Accumulating a full response from a stream

If you need to process the complete output (parse JSON, run validation) but still want the UX of streaming:

buffer = ""
with client.messages.stream(...) as stream:
    for text in stream.text_stream:
        buffer += text
        # optionally show progress without showing partial JSON
        print(".", end="", flush=True)

print()  # newline after dots
data = json.loads(buffer)  # now parse the complete output

UX patterns worth knowing

Show a cursor or typing indicator while the stream opens but before the first token arrives. There is a ~300-500ms delay between the request and the first token. Without a visual signal, the interface looks frozen.
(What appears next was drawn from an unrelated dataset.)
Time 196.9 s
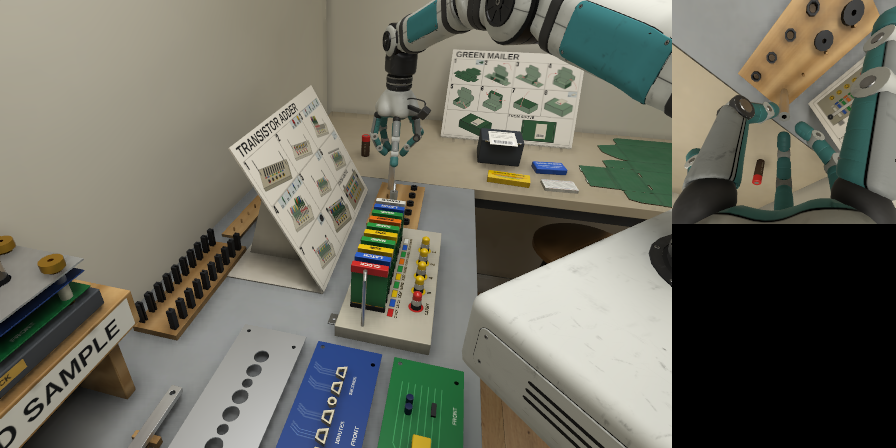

Do not render markdown mid-stream. If you convert markdown to HTML as tokens arrive, you get broken rendering — partial bold tags, half-rendered lists. Buffer until you have a complete "block" (paragraph break or two newlines), then render the completed block.

Abort on user action. If the user navigates away or cancels, close the stream:

const controller = new AbortController()

const stream = await client.messages.stream(
  { model: 'claude-sonnet-4-6', max_tokens: 1024, messages },
  { signal: controller.signal }
)

// Call this on user cancel / component unmount
controller.abort()

Do not re-render on every token. React state updates on every character means hundreds of re-renders per response. Batch updates with requestAnimationFrame or accumulate into a ref and flush periodically.